What is DINAO? Well it might be easier to tell you what it's not. DINAO Is Not An ORM. If you want an ORM, SQLAlchemy is absolutely the best python has to offer.
Do you like writing SQL? Do you hate all the boiler plate involved with setting up connections and cursors then cleaning them up? Would you just like something simple that executes a query and can map the results to simple data classes? Then DINAO is for you!
The APIs implemented mirror libraries I've used in other ecosystems. Specifically, you may notice similarities to the JDBI Declarative API or the MyBatis interface mappers. This is because I very much like this approach. You're the developer, I'm just here to reduce the number of lines of code you have to write to meet your goal. At the end of the day you know your schema and database better than I do, and so you know what kinds of queries you need to write better than I do.
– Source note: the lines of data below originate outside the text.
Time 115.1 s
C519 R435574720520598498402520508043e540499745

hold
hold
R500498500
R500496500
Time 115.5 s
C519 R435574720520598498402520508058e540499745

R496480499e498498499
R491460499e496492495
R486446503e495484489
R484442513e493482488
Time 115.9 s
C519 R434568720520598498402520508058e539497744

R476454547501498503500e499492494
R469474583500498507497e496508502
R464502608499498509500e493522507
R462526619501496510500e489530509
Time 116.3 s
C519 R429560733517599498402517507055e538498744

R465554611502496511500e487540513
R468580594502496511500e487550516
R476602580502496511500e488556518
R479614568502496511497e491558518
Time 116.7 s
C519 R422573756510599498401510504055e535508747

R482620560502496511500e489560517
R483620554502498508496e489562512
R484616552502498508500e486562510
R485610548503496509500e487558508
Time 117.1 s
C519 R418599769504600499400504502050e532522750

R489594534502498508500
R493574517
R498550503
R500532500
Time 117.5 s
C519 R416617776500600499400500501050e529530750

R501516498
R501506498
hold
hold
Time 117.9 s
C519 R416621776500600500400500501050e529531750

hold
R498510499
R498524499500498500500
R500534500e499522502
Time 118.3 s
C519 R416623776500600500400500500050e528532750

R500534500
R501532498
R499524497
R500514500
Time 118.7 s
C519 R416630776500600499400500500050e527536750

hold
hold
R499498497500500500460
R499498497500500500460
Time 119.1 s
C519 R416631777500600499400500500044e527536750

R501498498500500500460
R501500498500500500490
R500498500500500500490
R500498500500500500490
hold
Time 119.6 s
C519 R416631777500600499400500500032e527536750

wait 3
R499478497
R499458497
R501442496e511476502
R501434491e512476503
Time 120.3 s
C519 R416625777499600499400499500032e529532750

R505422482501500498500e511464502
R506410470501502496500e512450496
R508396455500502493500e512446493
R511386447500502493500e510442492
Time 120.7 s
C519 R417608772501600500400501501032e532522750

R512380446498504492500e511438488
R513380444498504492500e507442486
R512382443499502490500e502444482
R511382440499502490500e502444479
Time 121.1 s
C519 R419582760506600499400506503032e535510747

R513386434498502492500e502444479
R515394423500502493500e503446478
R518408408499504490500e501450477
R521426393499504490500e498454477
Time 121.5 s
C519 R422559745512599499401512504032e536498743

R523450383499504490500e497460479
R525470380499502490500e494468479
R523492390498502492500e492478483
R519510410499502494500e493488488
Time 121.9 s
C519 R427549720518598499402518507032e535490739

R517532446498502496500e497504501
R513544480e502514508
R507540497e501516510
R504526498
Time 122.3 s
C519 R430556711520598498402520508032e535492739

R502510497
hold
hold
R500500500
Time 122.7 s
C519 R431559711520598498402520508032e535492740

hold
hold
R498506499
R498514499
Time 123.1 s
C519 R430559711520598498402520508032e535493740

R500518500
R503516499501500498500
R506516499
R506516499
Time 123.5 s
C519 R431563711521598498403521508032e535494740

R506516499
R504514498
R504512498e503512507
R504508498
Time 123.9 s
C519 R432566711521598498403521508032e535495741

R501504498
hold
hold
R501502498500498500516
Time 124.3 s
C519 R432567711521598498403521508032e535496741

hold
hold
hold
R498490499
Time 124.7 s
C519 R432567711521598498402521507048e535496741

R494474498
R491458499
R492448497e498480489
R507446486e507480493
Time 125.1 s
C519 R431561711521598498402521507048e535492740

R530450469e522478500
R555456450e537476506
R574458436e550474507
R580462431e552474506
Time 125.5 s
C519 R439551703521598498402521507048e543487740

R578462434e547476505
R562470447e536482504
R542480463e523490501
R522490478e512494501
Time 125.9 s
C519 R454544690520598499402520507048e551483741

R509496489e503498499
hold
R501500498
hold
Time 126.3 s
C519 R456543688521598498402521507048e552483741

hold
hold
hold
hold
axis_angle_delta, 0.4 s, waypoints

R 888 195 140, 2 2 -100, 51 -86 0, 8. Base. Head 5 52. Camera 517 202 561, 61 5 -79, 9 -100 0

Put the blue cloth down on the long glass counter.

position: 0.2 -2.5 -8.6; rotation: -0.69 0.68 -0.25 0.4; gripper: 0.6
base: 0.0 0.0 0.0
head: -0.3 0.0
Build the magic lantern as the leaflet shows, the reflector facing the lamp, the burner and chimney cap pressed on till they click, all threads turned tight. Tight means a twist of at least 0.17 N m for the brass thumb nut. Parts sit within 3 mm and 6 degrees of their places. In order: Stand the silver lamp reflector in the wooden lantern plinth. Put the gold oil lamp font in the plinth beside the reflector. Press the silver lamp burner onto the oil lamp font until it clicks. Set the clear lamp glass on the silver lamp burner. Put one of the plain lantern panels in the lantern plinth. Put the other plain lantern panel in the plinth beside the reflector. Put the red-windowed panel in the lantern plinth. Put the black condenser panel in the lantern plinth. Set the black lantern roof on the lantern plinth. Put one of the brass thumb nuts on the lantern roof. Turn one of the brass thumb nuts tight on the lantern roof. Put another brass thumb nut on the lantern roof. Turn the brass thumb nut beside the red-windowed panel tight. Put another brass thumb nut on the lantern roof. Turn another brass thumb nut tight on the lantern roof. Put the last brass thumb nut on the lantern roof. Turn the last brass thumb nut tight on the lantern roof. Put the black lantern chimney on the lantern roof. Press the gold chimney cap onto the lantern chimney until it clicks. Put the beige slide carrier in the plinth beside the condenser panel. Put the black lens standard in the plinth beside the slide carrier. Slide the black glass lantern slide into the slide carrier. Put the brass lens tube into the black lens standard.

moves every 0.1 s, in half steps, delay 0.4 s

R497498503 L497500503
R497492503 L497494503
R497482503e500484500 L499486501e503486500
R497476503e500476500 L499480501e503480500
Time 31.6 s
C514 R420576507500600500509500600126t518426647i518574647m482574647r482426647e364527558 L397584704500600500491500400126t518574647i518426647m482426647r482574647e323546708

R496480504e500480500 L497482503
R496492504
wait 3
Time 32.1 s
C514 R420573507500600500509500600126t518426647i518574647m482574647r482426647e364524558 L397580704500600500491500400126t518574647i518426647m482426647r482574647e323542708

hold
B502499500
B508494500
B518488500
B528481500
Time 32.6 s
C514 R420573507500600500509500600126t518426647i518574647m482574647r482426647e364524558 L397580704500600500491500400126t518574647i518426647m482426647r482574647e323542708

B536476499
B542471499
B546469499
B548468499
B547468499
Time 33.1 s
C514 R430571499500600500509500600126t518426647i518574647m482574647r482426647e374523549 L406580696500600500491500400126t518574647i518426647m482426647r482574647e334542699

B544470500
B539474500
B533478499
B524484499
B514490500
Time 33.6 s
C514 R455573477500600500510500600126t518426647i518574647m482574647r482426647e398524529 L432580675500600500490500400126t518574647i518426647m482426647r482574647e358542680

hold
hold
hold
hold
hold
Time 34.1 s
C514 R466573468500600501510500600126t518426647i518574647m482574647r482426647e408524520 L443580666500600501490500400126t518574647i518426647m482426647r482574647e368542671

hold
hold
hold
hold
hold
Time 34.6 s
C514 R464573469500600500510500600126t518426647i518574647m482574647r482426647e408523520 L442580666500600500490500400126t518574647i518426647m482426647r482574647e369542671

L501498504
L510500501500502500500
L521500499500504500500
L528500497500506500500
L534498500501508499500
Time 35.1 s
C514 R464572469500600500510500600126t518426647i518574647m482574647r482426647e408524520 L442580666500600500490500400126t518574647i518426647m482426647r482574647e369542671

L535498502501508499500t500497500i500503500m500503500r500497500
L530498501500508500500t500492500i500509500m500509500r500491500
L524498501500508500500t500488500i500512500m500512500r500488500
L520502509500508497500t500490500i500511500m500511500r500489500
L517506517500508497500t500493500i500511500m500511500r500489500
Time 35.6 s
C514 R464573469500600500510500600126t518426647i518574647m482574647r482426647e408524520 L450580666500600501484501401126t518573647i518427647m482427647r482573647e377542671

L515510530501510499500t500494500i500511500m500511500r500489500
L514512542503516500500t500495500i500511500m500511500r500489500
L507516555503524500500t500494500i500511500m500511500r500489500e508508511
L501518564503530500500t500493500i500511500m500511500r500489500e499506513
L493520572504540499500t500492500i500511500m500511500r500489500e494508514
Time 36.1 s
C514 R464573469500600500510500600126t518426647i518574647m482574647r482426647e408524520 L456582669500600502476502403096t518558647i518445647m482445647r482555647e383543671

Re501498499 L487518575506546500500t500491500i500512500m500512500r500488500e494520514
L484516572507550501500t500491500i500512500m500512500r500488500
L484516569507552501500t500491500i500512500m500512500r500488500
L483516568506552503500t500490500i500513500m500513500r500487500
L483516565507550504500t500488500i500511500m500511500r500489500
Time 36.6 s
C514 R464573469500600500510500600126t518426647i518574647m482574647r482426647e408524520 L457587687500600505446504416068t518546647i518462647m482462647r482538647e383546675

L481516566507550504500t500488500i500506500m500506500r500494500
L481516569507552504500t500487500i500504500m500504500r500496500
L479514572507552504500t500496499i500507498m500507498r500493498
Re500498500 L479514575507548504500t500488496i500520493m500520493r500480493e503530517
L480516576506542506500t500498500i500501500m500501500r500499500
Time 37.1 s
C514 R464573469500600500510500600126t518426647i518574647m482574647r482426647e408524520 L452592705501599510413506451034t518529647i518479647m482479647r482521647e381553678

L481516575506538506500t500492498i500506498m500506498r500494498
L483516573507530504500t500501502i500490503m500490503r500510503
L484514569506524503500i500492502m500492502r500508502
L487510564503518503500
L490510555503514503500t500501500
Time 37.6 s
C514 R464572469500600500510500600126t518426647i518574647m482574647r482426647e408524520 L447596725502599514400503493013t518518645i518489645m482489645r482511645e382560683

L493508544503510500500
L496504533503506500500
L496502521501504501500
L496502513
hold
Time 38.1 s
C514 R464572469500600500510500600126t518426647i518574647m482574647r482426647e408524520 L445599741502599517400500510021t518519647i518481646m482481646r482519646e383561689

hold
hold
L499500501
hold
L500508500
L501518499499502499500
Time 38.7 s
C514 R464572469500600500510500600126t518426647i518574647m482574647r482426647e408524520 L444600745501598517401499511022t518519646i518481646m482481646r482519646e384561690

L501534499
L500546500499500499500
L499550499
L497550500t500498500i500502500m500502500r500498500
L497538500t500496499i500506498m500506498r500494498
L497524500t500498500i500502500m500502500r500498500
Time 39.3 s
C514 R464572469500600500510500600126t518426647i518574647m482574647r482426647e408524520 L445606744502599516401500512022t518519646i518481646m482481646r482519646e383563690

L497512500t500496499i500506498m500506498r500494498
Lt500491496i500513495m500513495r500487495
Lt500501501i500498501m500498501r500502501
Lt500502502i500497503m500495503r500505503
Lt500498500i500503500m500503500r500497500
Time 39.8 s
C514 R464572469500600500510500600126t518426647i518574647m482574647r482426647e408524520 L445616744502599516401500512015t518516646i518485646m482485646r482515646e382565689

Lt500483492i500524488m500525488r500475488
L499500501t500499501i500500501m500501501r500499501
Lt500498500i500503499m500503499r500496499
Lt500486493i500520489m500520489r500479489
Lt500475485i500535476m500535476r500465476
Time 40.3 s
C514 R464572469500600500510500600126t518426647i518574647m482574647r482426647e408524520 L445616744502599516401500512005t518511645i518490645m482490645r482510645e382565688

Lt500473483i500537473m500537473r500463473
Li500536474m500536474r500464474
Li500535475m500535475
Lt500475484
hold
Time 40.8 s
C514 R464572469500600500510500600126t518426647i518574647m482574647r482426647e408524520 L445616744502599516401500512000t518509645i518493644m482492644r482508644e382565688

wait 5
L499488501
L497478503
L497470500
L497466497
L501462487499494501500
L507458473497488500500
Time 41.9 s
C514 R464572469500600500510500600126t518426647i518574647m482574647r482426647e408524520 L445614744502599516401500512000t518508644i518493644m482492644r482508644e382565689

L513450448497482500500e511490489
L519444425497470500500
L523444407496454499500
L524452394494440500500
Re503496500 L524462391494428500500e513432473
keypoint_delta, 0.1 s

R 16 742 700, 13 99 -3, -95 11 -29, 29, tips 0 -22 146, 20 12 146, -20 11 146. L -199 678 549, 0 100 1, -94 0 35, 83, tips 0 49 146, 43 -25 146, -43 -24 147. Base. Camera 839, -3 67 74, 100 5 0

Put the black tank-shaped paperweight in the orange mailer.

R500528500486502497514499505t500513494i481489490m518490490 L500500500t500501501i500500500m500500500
You pronounce it "Dino" like "Dinosaur". Going back to plain old SQL probably seems rather archaic after all.
Install via pip:
$ pip install dinao
You will also need to install your backend driver. Backends + drivers supported are:
- Sqlite3 via Python's standard library
- PostgreSQL via psycopg2
DINAO focuses binding functions to scoped connections / transactions against the database and using function signatures and type hinting to infer mapping and query parameterization.
Below shows a simple example of DINAO usage. For more comprehensive usage and feature showcase see examples.
from typing import List
from dataclasses import dataclass
from dinao.backend import create_connection_pool, Connection
from dinao.binding import FunctionBinder
binder = FunctionBinder()
@dataclass
class MyModel:
name: str
value: int
@binder.execute(
"CREATE TABLE IF NOT EXISTS my_table ( "
" name VARCHAR(32) PRIMARY KEY, "
" value INTEGER DEFAULT 0"
")"
)
def make_table():
pass
@binder.execute(
"INSERT INTO my_table (name, value) VALUES(#{model.name}, #{model.value}) "
"ON CONFLICT (name) DO UPDATE "
" SET value = #{model.value} "
"WHERE my_table.name = #{model.name}"
)
def upsert(model: MyModel) -> int:
pass
# This is an example of a query where a template variable is directly
# replaced in a template. This is via a template argument denoted with
# !{column_name}. The #{search_term} on the other hand uses proper
# escaping and parameterization in the underlying SQL engine.
#
# IMPORTANT: This is a vector for SQL Injection, do not use direct template
# replacement on untrusted inputs, especially those coming from
# users. Ensure that you validate, restrict, or otherwise limit
# the values that can be used in direct template replacement.
#
@binder.query("SELECT name, value FROM my_table WHERE !{column_name} LIKE #{search_term}")
def search(column_name: str, search_term: str) -> List[MyModel]:
pass
@binder.transaction()
def populate(cnx: Connection = None):
make_table()
cnx.commit()
upsert(MyModel("testing", 52))
upsert(MyModel("test", 39))
upsert(MyModel("other_thing", 20))
if __name__ == '__main__':
con_url = "sqlite3:///tmp/example.db"
db_pool = create_connection_pool(con_url)
binder.pool = db_pool
populate()
for model in search("name", "test%"):
print(f"{model.name}: {model.value}")
Check out our code of conduct and contributing documentation.
This library adheres too semantic versioning 2.0.0 standards, in general that means, given a version number MAJOR.MINOR.PATCH, increment:
- MAJOR version when you make incompatible API changes
- MINOR version when you add functionality in a backwards compatible manner
- PATCH version when you make backwards compatible bug fixes
Changes for the next version should be accumulated on the main branch until such time that there is enough confidence in the build that it can be released. When this is done, a repository administrator opens a PR to bump the version in __version__.py updates the change logs, merges this PR then tags the merge with the release version. Only tagged commits of main are built and published.